The foregoing survey discloses no such secrets as might have been expected. It leaves the story of Cornwall’s conversion where we found it. The key of the position remains undiscovered—the key wherewith to open and unroll the unwritten record of the struggles of those first fateful days when the Christian faith gained a foothold in the land. We are thrown back upon the witness of an age so late as to render the witness of doubtful value. If we refer to it, it is with diffidence, having little or no hope that, as evidence, it will receive the consideration it deserves. Yet in spite of all that may be urged against any particular legend, we must not forget that hagiographer and monk, chronicler and poet, cross and cell, holy well and church, all proclaim the same story and tell the same tale when they represent the heralds of the good tidings as wandering in deserts and in mountains and in dens and caves of the earth. The account of St. Sampson’s visit and the legend of St. Petrock are but types of the rest.

It would doubtless help towards the solution of the problem if something more definite could be known of the quarter whence the earliest of those heralds came. Was it from Gaul, from Lerins, from the East or from Rome? We know that St. Hilary of Poitiers, in the middle of the fourth century, dedicated his treatise De Synodis to the bishops of the British provinces, that St. German of Auxerre accompanied by St. Lupus of Troyes came over to Britain in 429 to assist in extirpating the Pelagian heresy. Does this point to some closer and deeper connection than that of mere propinquity between the Churches of Gaul and of Britain?

The intercourse between Rome and Britain, the Roman soldiers and merchants who during the occupation were brought into daily contact with the Britons could not fail to effect some change in the religious attitude of the latter. It is not, however, this slow, silent, indirect influence which excites our interest. It is rather of that direct attack upon paganism which so far succeeded as to impress a definite character and to make it possible to speak of Celtic Christianity as a distinct type that we wish to hear.
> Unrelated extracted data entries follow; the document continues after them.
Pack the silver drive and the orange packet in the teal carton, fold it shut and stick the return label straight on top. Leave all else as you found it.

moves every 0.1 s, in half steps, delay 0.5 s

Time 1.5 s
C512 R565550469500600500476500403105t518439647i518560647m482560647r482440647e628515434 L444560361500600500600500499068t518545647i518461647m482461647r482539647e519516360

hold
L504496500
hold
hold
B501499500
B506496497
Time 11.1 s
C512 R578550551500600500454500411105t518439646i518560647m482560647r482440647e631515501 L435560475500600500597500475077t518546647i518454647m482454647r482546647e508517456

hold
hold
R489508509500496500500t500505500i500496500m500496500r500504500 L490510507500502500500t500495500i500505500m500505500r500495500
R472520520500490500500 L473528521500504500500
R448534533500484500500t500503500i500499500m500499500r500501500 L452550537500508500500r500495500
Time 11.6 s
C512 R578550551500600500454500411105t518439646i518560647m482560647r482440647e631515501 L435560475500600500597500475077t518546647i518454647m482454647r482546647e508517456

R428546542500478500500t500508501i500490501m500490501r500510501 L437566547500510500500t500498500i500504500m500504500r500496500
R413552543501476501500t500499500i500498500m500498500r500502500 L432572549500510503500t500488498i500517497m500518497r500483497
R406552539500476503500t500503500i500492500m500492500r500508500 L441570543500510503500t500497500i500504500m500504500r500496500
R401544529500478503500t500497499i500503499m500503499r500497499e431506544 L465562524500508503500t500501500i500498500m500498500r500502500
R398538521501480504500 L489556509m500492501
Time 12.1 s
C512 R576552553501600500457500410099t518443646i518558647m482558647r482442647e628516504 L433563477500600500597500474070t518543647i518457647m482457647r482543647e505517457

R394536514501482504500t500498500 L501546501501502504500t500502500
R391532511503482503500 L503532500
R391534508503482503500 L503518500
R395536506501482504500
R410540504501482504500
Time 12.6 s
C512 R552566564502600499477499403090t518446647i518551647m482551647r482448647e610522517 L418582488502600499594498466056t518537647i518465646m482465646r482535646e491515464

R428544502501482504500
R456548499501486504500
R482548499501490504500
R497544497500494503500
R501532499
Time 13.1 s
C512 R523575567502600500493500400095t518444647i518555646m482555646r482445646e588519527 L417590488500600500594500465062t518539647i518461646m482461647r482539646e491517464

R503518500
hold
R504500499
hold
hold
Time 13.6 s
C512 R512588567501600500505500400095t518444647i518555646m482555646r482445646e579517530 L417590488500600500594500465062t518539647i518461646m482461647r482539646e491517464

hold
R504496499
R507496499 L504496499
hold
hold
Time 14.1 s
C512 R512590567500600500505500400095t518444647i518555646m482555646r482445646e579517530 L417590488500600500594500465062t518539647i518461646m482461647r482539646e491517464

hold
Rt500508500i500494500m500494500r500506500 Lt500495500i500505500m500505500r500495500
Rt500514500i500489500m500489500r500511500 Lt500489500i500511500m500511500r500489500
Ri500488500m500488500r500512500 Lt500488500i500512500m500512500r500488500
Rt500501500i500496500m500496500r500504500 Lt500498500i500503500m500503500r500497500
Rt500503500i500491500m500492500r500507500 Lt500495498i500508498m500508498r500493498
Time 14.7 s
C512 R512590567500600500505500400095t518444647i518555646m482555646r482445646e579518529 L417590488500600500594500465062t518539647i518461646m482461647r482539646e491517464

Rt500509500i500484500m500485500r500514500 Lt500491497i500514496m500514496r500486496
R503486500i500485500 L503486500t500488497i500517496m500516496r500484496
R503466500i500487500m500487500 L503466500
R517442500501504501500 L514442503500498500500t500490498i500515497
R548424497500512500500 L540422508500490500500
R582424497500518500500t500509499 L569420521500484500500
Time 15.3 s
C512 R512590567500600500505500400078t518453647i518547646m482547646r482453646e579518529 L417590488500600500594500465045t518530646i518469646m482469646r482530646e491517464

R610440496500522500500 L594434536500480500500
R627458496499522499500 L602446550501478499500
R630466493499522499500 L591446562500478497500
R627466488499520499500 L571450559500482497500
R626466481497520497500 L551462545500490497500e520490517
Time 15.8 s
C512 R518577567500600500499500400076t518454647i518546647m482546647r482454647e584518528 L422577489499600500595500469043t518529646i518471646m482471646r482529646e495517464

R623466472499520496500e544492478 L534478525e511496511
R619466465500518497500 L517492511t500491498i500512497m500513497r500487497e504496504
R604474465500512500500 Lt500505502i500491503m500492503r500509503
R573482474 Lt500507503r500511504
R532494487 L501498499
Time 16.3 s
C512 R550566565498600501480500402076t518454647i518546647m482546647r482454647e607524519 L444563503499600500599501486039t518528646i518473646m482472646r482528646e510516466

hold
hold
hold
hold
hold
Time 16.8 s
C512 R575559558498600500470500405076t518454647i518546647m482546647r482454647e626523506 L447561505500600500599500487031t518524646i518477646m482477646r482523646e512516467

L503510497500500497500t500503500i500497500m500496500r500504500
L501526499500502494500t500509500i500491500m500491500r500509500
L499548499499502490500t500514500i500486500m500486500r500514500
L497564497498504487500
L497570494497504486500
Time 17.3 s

We allow that the same truths when accepted by different races produce different effects and find expression in different ways. An orthodox Russian Churchman and an English Churchman profess the same creeds, accept the same Scriptures, and are in all essentials of one heart and of one soul; yet it will be some time before the latter can be got to feel at home in the public worship of the former. Race, temperament and tradition reveal themselves in external modes of worship. This is true, but it is not sufficient to account for the rôle of isolation assumed by the British Church and by the daughter Church of Brittany. Some external influence appears to have been at work at a very early period, monastic in character, which was unfavourable to the cultivation of close relations with the rest of Western Christianity. It could hardly have been either of Roman or of Gaulish origin. Had it been Roman it would have constituted a bond of union instead of being, as it was, a barrier against which Augustine could not prevail; had it been Gaulish it would probably have been attempered by intercourse with the source of its inspiration. Possibly it came from the Mediterranean or from the East by way of Marseilles.